Don’t Post the Full Story in One Place

Remember that most thieves want a quick and easy buck. So if a story is explicitly declared as not finished, it is less likely to be targeted. (Please note that by finishing, I don’t mean editing. I mean it literally does not have an ending. Thieves don’t seem to care much about grammar.)

The other benefit to not posting the full story is that if someone steals it up and uploads it, the ending will be missing. You will have the ending. That may not be prima facie evidence, but it is quite solid, nearing Big Eyes territory.

Now again, this is not foolproof. Some intrepid thieves may be willing to add an ending. In the Rachel Nunes case, the thief added some sex scenes.

So what about your readers? What if they want the ending and you want to share it with them?

Well, you’ve got a couple options here.

First, if you do choose to not post a full story, make sure to note this at the beginning, particularly if you are on a site like Tablo or Inkitt or Wattpad where serials are common. This way you can temper your readers’ expectations. You could choose to not publish the ending at all until formal publication. Readers can then purchase your story. But please give your readers notice. They want to support you, and they need to be fully informed as well.

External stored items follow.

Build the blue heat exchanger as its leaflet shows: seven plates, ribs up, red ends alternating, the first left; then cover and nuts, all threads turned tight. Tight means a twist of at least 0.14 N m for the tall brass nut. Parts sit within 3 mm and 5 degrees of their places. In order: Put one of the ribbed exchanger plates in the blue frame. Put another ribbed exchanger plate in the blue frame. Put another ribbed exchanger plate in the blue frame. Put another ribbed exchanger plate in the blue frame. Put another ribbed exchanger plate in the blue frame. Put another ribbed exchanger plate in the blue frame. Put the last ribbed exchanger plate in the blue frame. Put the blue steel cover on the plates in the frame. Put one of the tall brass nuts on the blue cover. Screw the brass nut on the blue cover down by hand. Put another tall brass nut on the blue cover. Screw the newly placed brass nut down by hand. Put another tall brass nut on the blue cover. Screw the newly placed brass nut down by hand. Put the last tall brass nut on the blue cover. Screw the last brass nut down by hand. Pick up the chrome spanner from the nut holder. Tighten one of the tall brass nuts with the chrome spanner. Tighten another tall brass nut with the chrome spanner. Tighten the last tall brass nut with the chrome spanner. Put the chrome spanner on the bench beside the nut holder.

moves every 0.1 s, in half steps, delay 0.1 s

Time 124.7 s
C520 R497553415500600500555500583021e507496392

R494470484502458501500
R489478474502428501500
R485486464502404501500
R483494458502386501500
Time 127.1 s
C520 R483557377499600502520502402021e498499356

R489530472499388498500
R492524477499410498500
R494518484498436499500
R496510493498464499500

You can also time out your upload of the chapters to coincide with the release of your book. This way the final chapters go up online after the book is formally published and registered with the copyright.

If you don’t care for either of those options or perhaps don’t want to pursue formal publication, the other option is to upload the final chapters elsewhere. Say in a different book or on a different profile or on a different platform altogether. Now, please note that this is not much of a protection. It relies essentially on the speed and ease with which thieves want to take your story. It throws up a roadblock. If they do some research and find it, it is simple enough to join the files together.

Register the Copyright

Now personally I don’t recommend doing this before the work is done or filing for preregistration (also there are some other restrictions for preregistration.) However, it is your call, and you will need to consider your situation and possibly talk to an attorney. (Yes, I am an attorney, but I am not giving specific advice here.)

Also please note that I will be doing a followup post on how to do an Unpublished Collection through the Copyright Office, but that will take a little more research to confirm some details.

If your country allows for this like the US, it’s just a much simpler way to prove ownership. In the US, it costs about $30 – $40 ($35 for me the last time I paid). And it is relatively simple to go through.

Also foreigners can register their copyright in the US. You can check out what the Copyright Office has to say on this and limitations. But for my readers who have asked most about UK residents specifically, yes, you can register with the US Copyright Office.

To register in the United States, you can go through here.

Note that their completion times vary significantly, but if you do everything properly, the date of copyright is the date that the application is received in full.

Officially Publish Before Posting

Now, let’s get something straight…officially publishing does not mean you are golden in terms of copyright registration. Most traditional publishers, including small, will register your copyright for you. If you are indie, you will need to register your copyright (and I do encourage this even though copyright belongs to you once you create; copyright registration opens additional options and creates prima facie evidence). But even if all you have is the finished book, it is a little more persuasive than a time stamped web page if it comes first in time because you also have sales and release data, usually from more than one site, which leads to the next point.

When you publish, go wide. Again time stamps and dates like this are not foolproof or guaranteed, but they help to build a stronger case. It also makes it more likely that your story will be seen and known.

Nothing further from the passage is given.